The 70th percentile is 0.52 SDs abovethe mean.

0.52 sd's is $0.52(0.3) = 0.156$ grams.

The value that is 0.52 sd's above the mean is $3.4 + 0.156 = 3.556$ grams.

The 70th percentile for the protein content of cows' milk is 3.556 grams.

### Sums of Normal Random Variables

A linear combination of normally distributed random variables is also normally distributed. For example, if $X$ is normally distributed and $Y$ is normally distributed, then ($\small{X+Y}$), ($\small{Y-X}$), and ($\small{2X+3Y}$) are all normally distributed random variables as well. The Linearity Properties facilitate finding the expected value and variance.

Let $X_1, X_2, \ldots X_n$ be independent, normally distributed random variables with expected values $\mu_1, \mu_2\ldots \mu_n$ and variances $\sigma^2_1, \sigma^2_2, \ldots \sigma^2_n$ respectively and let $a_1, a_2, \ldots a_n$ be constants.
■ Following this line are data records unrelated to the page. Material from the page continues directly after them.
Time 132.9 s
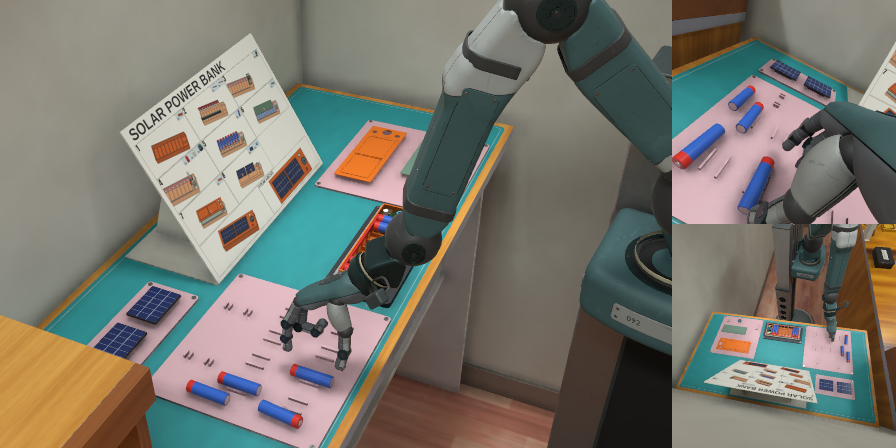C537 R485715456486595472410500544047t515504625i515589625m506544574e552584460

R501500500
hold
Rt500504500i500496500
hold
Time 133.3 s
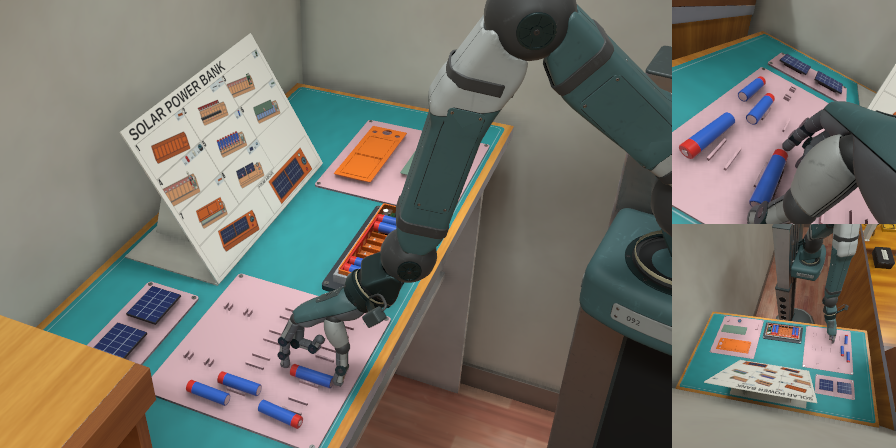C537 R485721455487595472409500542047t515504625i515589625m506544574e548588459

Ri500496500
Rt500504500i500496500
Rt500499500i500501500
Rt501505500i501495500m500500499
$\sum_{i=1}^na_iX_i \sim N\left(\sum_{i=1}^na_i\mu_i, \sum_{i=1}^na_i^2\sigma^2_i\right)$

Let $X_1, X_2, \ldots X_n$, $Y_1, Y_2, \ldots Y_n$, and $Z_1, Z_2, \ldots Z_n$ be independent random variables such that $X_i \sim N(4,4)$, $Y_i \sim N(2,9)$, and $Z_i \sim N(0,1)$. Find the distributions of the following random variables:

1. $X_1+Y_1$
2. $2Y_1-Z_2$
3. $\sum_{i=1}^3 X_i-2Z_3$
1. $E(X_1+Y_1)=E(X_1)+E(Y_1)=4+2=6$
$Var(X_1+Y_1)=Var(X_1)+Var(Y_1)=4+9=13$
Since $X_1$ and $Y_1$ are both normally distributed, so is $X_1+Y_1$. $(X_1+Y_1) \sim N(6,13)$.

2. $E(2Y_1-Z_2)=E(2Y_1)+E(-Z_2)=2E(Y_1)-E(Z_2)=2(2)-0=4$
$Var(2Y_1-Z_2)=Var(2Y_1)+Var(-Z_2)=2^2Var(Y_1)+(-1)^2Var(Z_2)=4(9)+1(1)=37$
Since $Y_1$ and $Z_2$ are both normally distributed, so is $2Y_1-Z_2.$ $(2Y_1-Z_2) \sim N(4,37)$.

3. $E(\sum_{i=1}^3 X_i-2Z_3)=E(\sum_{i=1}^3 X_i)+E(-2Z_3) =\sum_{i=1}^3E(X_i)-2E(Z_3)=\sum_{i=1}^3(4)-2(0)=3(4)-0=12$
$Var(\sum_{i=1}^3 X_i-2Z_3)=Var(\sum_{i=1}^3 X_i)+Var(-2Z_3) =\sum_{i=1}^3Var(X_i)+(-2)^2E(Z_3)=\sum_{i=1}^3(4)+4(1)=3(4)+4(1)=16$
Since $X_i$ and $Z_3$ are both normally distributed, so is $\sum_{i=1}^3 X_i-2Z_3$. $(\sum_{i=1}^3 X_i-2Z_3) \sim N(12,16)$.

Let $X_1, X_2, \ldots X_n$, be independent random variables such that $X_i \sim N(\mu,\sigma^2)$. What is the distribution of $\bar{X} = \sum_{i=1}^n\frac{1}{n}X_i$?

\begin{array}{lcl} E(\bar{X}) &=& E\left(\sum_{i=1}^n\frac{1}{n}X_i\right)\\ &=&\sum_{i=1}^n\frac{1}{n}E(X_i)\\ &=&\sum_{i=1}^n\frac{1}{n}\mu\\ &=& n\frac{1}{n}\mu\\ &=& \mu \end{array}
\begin{array}{lcl} Var(\bar{X}) &=& Var\left(\sum_{i=1}^n\frac{1}{n}X_i\right)\\ &=&\sum_{i=1}^n\left(\frac{1}{n}\right)^2E(X_i)\\ &=&\sum_{i=1}^n\left(\frac{1}{n}\right)^2\sigma^2\\ &=& n\left(\frac{1}{n}\right)^2\sigma^2\\ &=& \frac{\sigma^2}{n} \end{array}
$\bar{X}\sim N\left(\mu, \frac{\sigma^2}{n}\right)$.